Origin of the Shell Structure in the Primary Outflow from IRAS 15398-3359

TL;DR

This paper investigates the shell structure in the primary outflow of IRAS 15398-3359, proposing it results from repeated expansion and compression similar to underexpanded jets in engineering, revealing insights into star formation processes.

Contribution

It introduces a novel analogy between astrophysical outflows and industrial underexpanded jets, suggesting a new explanation for the shell structure in protostellar outflows.

Findings

Shell structure observed in IRAS 15398-3359's outflow.

Similarity between astrophysical outflows and underexpanded jets.

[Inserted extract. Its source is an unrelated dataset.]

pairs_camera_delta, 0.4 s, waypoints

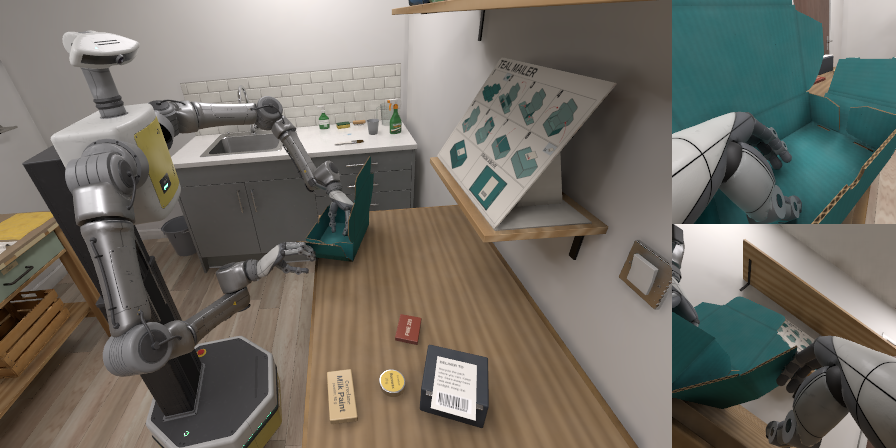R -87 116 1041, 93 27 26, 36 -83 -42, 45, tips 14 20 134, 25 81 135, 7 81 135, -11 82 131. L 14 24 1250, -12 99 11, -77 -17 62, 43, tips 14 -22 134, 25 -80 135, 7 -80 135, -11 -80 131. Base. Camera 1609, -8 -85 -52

Proposed mechanism of repeated expansion and compression.

Abstract

IRAS 15398-3359, a Class 0 protostar in Lupus I star forming region, is associated with three generations of outflows. The primary outflow, i.e., the most recent one, shows internal structure named ``shell structure'' in the near infrared emission map. The shell structure is also seen in the emission lines of CO, H$_2$CO, and others species. We find a similar structure in an underexpanded jet produced in aerodynamics and other engineering applications. A high pressure gas ejected through a nozzle expands to form a supersonic flow. When the pressure of the ejected gas becomes lower than that of the ambient gas, the jet is compressed to form a shock wave. The shock heated gas expands again to form substructures along the jet. We examine the similarity between the primary outflow of IRAS 15398-3359 and industrial underexpanded jet and the possibility that the shell structure of the former is due to repeated expansion and compression in the direction perpendicular to the jet propagation.